Wednesday, November 18, 2015

Housing, A Series: Part 86 - Regional Inequality: The regime shift in American progress.

The subtitle of this article from the Washington Monthly (HT: EV) was so enticing: "Regional inequality is out of control. Here’s how to reverse it."  I first went to see if they would have any data on housing's role.  Soon, I realized I would have to read the whole thing only to confirm that they never mentioned housing.  They didn't.

They have properly identified the problem.  The author even recognizes the reversal of migration flows that now has households moving away from high income cities.  But, I will just say that the repeal of the Civil Aeronautics Board, the ICC's deregulation of interstate trucking routes, and the toleration of branch banking loom large in his list of causes.  I'm not kidding.  Click the link if you want more.

But, I mention the article because of this graph.  They truncated this graph to before 1980, when the convergence stopped.  This is out of BEA table SA1.  The regional inequality doesn't diverge again after the 1970's, so in all of the author's comparisons about recent rising regional income inequality, he compares cities like Houston and Atlanta to Washington, New York City, and San Francisco.

So, I downloaded the data to see how it looks after 1980.  On the regional level, I think we can see how the technological and commercial innovations that made the world a figuratively smaller place created a more equitable world.  (Or maybe it was the ICC, or 70% tax brackets.)  We are basically seeing the same phenomenon now, globally.

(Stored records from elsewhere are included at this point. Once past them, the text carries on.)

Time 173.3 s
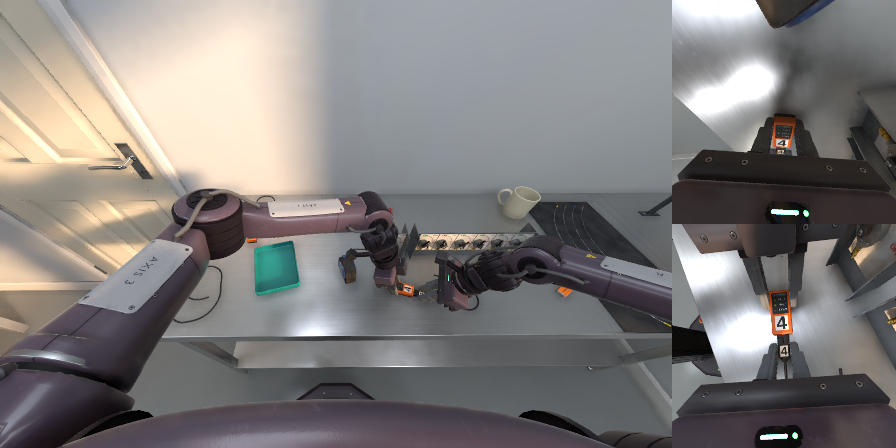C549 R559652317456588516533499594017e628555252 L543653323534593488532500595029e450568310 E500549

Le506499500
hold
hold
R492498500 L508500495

The regional inequality we have seen since then has been specific to cities.  But, on the scale of the metropolitan area, the added gross income for the highest income cities frequently goes to housing expenses.  I think much of the topic of the regime shift in income inequality before and after the 1970's relates to these factors.  Free economies naturally tend to produce convergence, and this was the case regionally until that convergence had generally played out.  Possibly, some divergence on the individual or household scale also tends to grow with economic expansion, and this was mitigated by those regional convergences until the 1970's.  A new phenomenon that seems to selectively infect cities across the Anglosphere is sharp limits on housing in high income cities.  So a regional phenomenon that reduced aggregate income inequality is largely played out, but a new localized phenomenon has caused aggregate income inequality to rise.

Convergence comes from free flow of capital and labor.  Everyone understands this, at least implicitly - this realization is a basis for nativism and protectionism.  When deregulation (unfettered immigration and trade) pulls the top 1% (the average American) down toward the mean, everyone understands how deregulated markets create income convergence.  (edit: This reflects the protectionist argument.  In most cases, I would argue that most or all of the convergence that comes from the flow of capital and labor is due to the mean rising.)

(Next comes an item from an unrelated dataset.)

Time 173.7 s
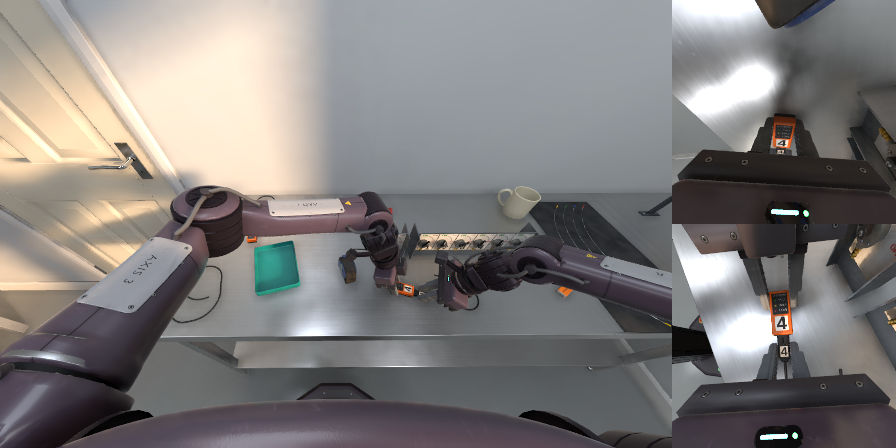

If we want to reduce measured inequality, we need to let labor flow to where it is valuable.  Here is a long term chart of population growth in selected urban counties.  There may have been a time when households were leaving for the suburbs.  But, nobody can argue today that these counties are not growing because nobody cares to move there.  In a way, this graph is a graph of American progress, or the lack of it.  An irony that makes this topic difficult to understand is that the cities that are impeding equitable progress are the cities with the highest gross incomes.

Maybe Bryan Caplan should be applying his open borders project to America's cosmopolitan cities.

4 comments:

  1. http://touch.latimes.com/#section/-1/article/p2p-85076525/

    It just gets worse and worse. See above. A "moratorium on mega-projects" in Los Angeles. What they need is giganto-mega projects, especially for housing.

    So sad...the only intelligent commentary is made by the developers.

    Yet...the people in single-family detached housing districts are no better. Since no projects at all are even proposed for their cities or neighborhoods, they can sit pretty and tsk-tsk. No one even proposes a mega-project in Newport Beach or Santa Barbara as it would be a waste of time.

    Believe me, we could build 60-story condo projects along the water in OC for years and make tons of money. We are not allowed.

    Highest and best use means nothing...in my neighborhood.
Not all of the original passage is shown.